ARISE, the Janesville School District’s virtual school, is bracing for what could be a 1,000% increase in enrollment this fall.
Hundreds of parents concerned about COVID-19 are expected to enroll their children in virtual school rather than have them return to classrooms.
Superintendent Steve Pophal said ARISE could have close to 2,000 students this fall, up from enrollment this spring of 350 students—150 full-time and 200 part-time.
The district’s parent survey indicates an even bigger increase.
About 10% of parents said they preferred fully virtual education this fall, and another 35% indicated they wanted a mix of in-person and virtual learning. That would mean about 4,500 students participating at ARISE this fall.
“I’m excited because I think this is an incredible opportunity,” ARISE Principal David Parr said. “I think the future is coming, and it’s now been forced upon us.
“The reality is that once you leave high school, half of all college classes are online. When you go to work, a lot of that is online. This is forcing schools to look at how people learn in the real world. A lot of the things we learn, we do it online. We’re here helping students learn that right now, and we look forward to making the Janesville School District a better place for our students,” Parr said.
Parents have until Aug. 1 to decide how to enroll their children this fall.
Janesville also is expecting more students from outside the district to choose ARISE.
This spring, ARISE had 30 full-time students from outside the Janesville School District. As of Wednesday, it already had 60 students from outside the district registered for this fall, and more families were completing paperwork.
There is no tuition for Wisconsin families to enroll at ARISE.
ARISE hires teachers to fit enrollment. This spring, 12 teachers filled the equivalent of seven full-time positions.
This fall, the district would add close to 50 new part-time teachers to accommodate 2,000 students, Parr said. More teachers would be needed if enrollment is higher.
The district has reached out to retired teachers, substitute teachers and teachers at other Janesville schools who don’t have full schedules to help at ARISE.
“Teaching online is not like teaching in a classroom. We have a three-day training in place for those teachers and will give instructional videos. We will also have daily check-ins so teachers can call in with questions and get them answered as they come up,” Parr said.
The virtual school has long used retired teachers as part-time educators, but more likely will be needed this fall, Parr said.
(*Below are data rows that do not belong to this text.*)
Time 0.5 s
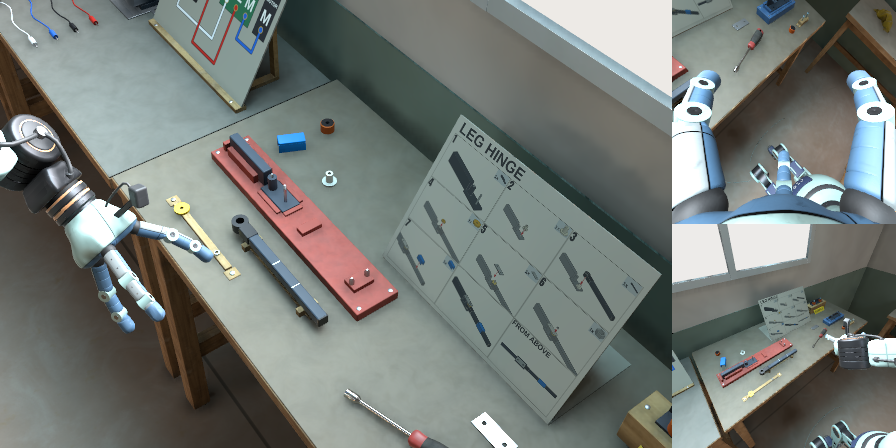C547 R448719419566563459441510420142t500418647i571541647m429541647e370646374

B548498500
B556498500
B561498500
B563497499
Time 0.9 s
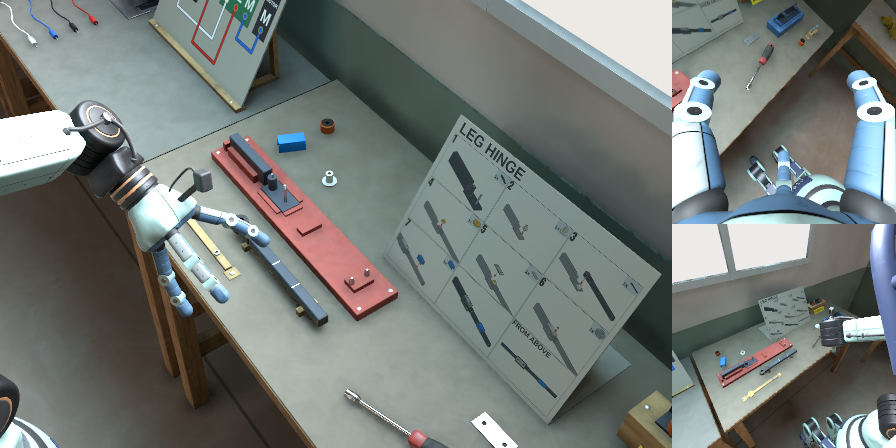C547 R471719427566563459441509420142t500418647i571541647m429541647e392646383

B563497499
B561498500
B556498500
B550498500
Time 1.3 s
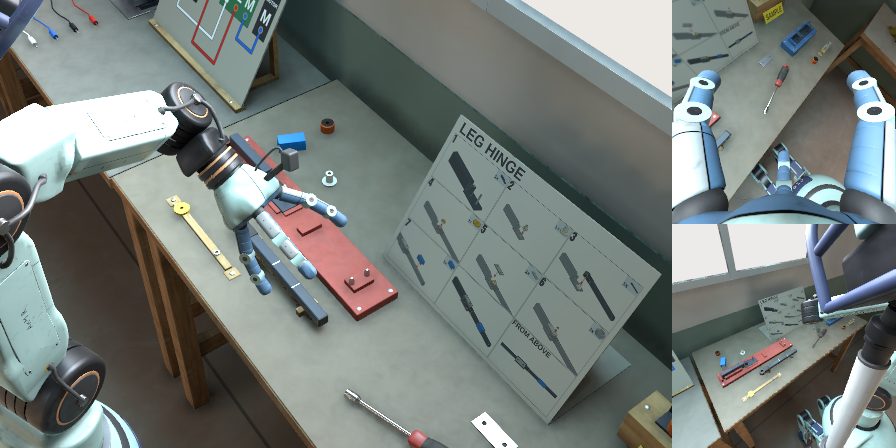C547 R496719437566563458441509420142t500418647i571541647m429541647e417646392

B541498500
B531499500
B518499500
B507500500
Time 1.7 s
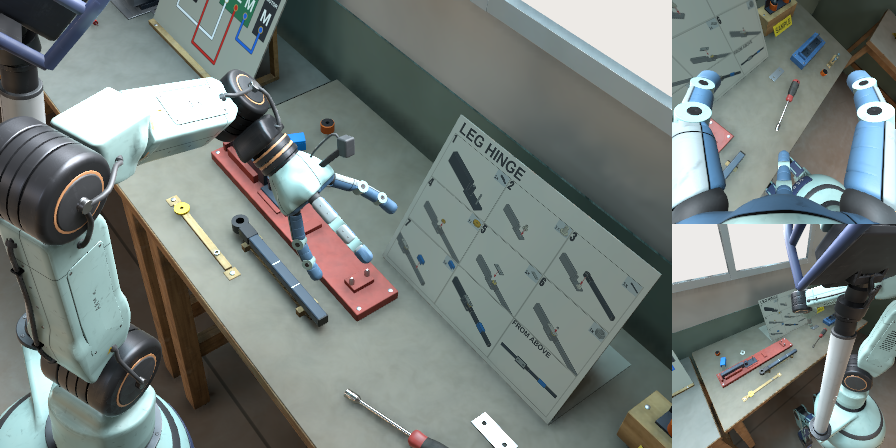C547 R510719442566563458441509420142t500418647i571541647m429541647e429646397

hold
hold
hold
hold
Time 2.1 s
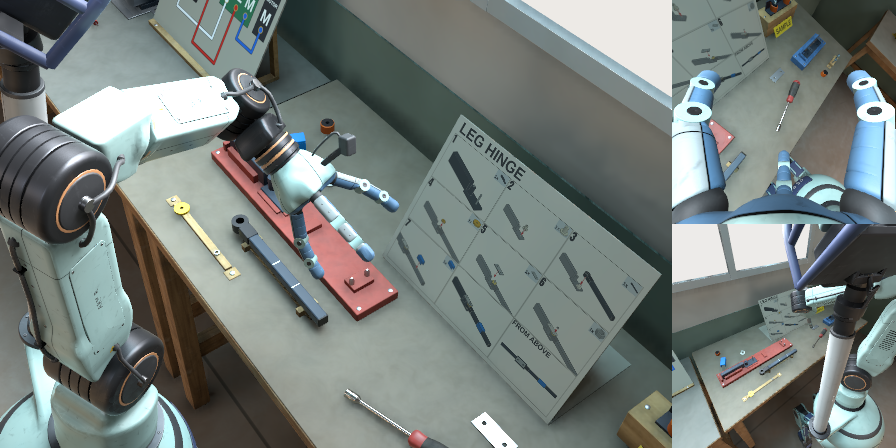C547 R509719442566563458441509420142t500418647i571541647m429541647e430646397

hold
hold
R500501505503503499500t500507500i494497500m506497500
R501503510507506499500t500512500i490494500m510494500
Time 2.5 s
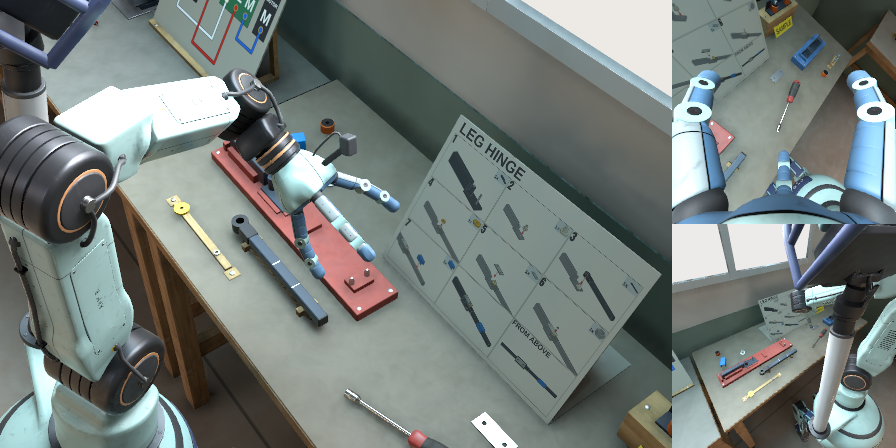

Per state statutes, recently retired teachers can teach only 60% of full-time. Teachers also would need specific teaching certifications and online training.
Those who typically teach in person but have medical issues could be allowed instead to teach at ARISE as a COVID-19 precaution.
On a typical day at ARISE, students log in and receive a to-do list for the day. Each student has about seven classes each day, which equates to three to five hours of work. With breaks and lunch, it equates to an eight-hour day, Parr said.
Students have assignments in English each Tuesday and social studies each Thursday. Civics and math classes have assignments every day. Other classes are mixed throughout the week.
Difficult lessons in core classes such as algebra might be given twice to allow for better understanding.
All assignments must be turned in, and low quality work must be redone. Midterm exams offer checkpoints for students and teachers to allow them to discuss how each student can succeed in an online learning environment, Parr said.
Exams are proctored, and students must pass the final exams to pass classes.
The school’s space at Franklin Middle School will not be available to students for extra help this year, but teachers will have designated times when they are online and available for additional help. A small group of support staff will be on-site at Franklin to answer phones and provide in-house assistance, Parr said.